My patient Theresa was absolutely certain that a man who lived down the street was in love with her.
'How do you know this?' I asked. She had agreed to come into hospital after being seen urgently at the outpatient clinic.
'Well, there are lots of things…'
'OK but can you explain a bit more? What things?' I needed to try to understand on what exactly she based this belief. My consultant had thought her reasoning was far from lucid.
'Well, I know he is thinking about me when I go past his house.'
Theresa was Spanish and in her late forties. She had come to England, she told me, to marry an Englishman, but after a few years they divorced and she was living alone, working as a cleaner. As she spoke, she passionately waved her hands around, enacting her words for me. Almost every day for the last six months or so, when she was not at work, she had been spending time hanging about on the pavement outside her neighbour's house, leaning against a lamppost and catching glimpses of him as he moved past the windows in his flat. He had already complained to the police about her behaviour several times but this did not deter her.
'So tell me, how do you know he is thinking about you?'
'Well… Well, you see,' she looked up and framed the shape of a window with her fingers and thumbs. She was smiling broadly, as she was about to reveal to me how it was all very simple and straightforward. 'When the venetian blinds are open, that means he is thinking about how much he loves me and how he can't wait to see me.'
'And when they are closed?'
'He is doing something else, something he has to get done and out of the way,' she shrugged. 'But they always open again and then I know he wants me. Really wants me but he just can't say.'
'Are you sure? I mean he has just applied to the court for an injunction against you, hasn't he?'
'This isn't really what he wants to do. I mean, his wife… She made him do it. I know…' she whispered. Then she banged her fist down on the desktop beside her. 'I know it isn't how he really feels about me. I know it here.' She jabbed the middle finger of her left hand at her head. 'And here, I know it here.' Her fist slammed against her chest with ferocious certainty. 'I love him very much too, very much!'

There are curious parallels between being 'in love' and being 'deluded'. The accepted medical definition of a delusion is a false unshakeable belief out of keeping with a person's social, cultural or religious background. It sounds almost straightforward but in practice it's much harder, for example, to judge what is 'in keeping' with that background if you don't know the mores of a particular culture, religion or society. Those who are in love and the deluded both inhabit worlds fraught with misunderstanding and apparently irrational behaviour. However, being in love isn't defined as a delusion by psychiatrists, except in the case of 'erotomania', where the affected person firmly believes that somebody – usually a stranger, as in the case of Theresa's neighbour, and sometimes a celebrity – is in love with them.
But how do we know if someone really loves us? Doesn't that also, just like being deluded, require an act of faith to read those signs and interpret them the way we want to? Not signs as clear-cut as the opening and closing of venetian blinds – much subtler signs. We learn how to read the socially sanctioned cues, which don't generally include signalling with the window cords, but it's a process fraught with misperceptions at the best of times.
I was a latecomer to the experience of falling in love. It caught me completely unawares and flipped my life upside-down so that it would never be the same again.
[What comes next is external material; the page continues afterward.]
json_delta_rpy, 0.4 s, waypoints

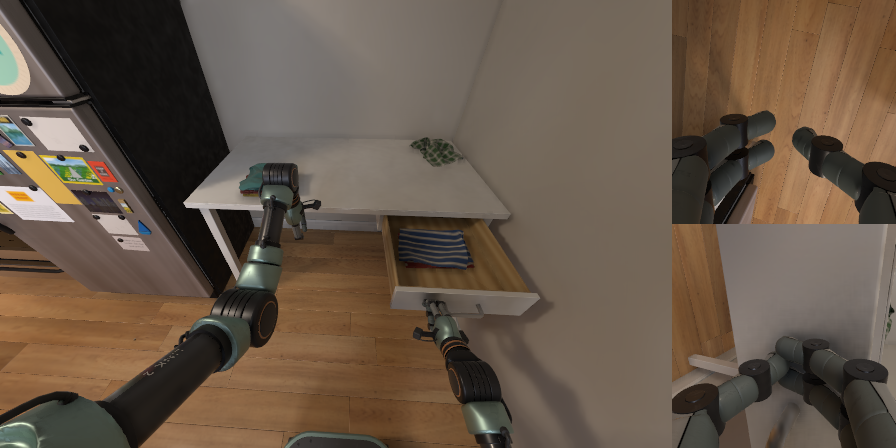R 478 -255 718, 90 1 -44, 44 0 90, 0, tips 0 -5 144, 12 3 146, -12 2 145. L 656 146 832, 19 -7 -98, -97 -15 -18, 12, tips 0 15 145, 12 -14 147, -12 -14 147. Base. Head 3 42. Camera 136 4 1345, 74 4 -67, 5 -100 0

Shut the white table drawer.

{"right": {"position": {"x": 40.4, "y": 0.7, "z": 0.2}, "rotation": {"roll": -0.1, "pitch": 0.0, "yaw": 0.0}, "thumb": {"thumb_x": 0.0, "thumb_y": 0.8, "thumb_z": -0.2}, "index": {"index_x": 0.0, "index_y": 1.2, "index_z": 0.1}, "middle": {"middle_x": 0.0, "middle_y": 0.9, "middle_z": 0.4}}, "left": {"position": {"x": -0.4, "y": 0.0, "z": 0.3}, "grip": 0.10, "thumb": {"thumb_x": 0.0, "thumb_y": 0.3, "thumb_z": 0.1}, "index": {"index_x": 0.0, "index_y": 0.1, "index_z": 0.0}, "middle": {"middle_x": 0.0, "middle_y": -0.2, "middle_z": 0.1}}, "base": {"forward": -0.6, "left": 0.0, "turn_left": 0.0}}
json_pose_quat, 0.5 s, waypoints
By the beginning of 1985 I was working in the suburbs of Manchester in one of the first community mental health centres in England. It was an ordinary-looking stone and red-brick building on the corner of a terrace where people who needed help could drop in and ask to see a mental health worker. There was no sign outside saying 'mental health service', just a simple house name. The atmosphere was very different from the one in the psychiatric unit where I had worked before. We worked in the community, as a multidisciplinary team, and Dr Lyle, my new consultant, had blue twinkly eyes and a Geordie accent. He wore a shirt and sweater, rather than a pin-striped suit, and I thought he didn't look at all like a consultant psychiatrist.
I was, or so I believed, finally starting to get to where I wanted in life. I dressed conservatively, in tweed skirts and buttoned shirts, and was about to move into a semi-detached house in one of the better neighbourhoods of South Manchester. I would soon be a consultant too. My life script was written. Jim was moving on in his job as a research scientist and seemed to have a vision of where he wanted our lives to be, modelled on his senior colleague, whose wife was an obstetrician.
'Julia's just become a consultant, and they've moved into a much larger house. Don't you think it's time we thought about moving upmarket a bit?' he would say.
James and Julia regularly ate at restaurants recommended by the Good Food Guide. Sometimes they even sent in their own views for acknowledgement in future editions; I always looked for their names at the back of the book where they listed all the correspondents. We too seemed to be working our way through the establishments listed in the North Cheshire section. James and Julia didn't have children. Jim and I had not discussed this particular topic but I felt sure it would be brought up sooner or later. It was something in which I thought Jim would want to differ from his role models. However, I could never imagine myself in the role of mother.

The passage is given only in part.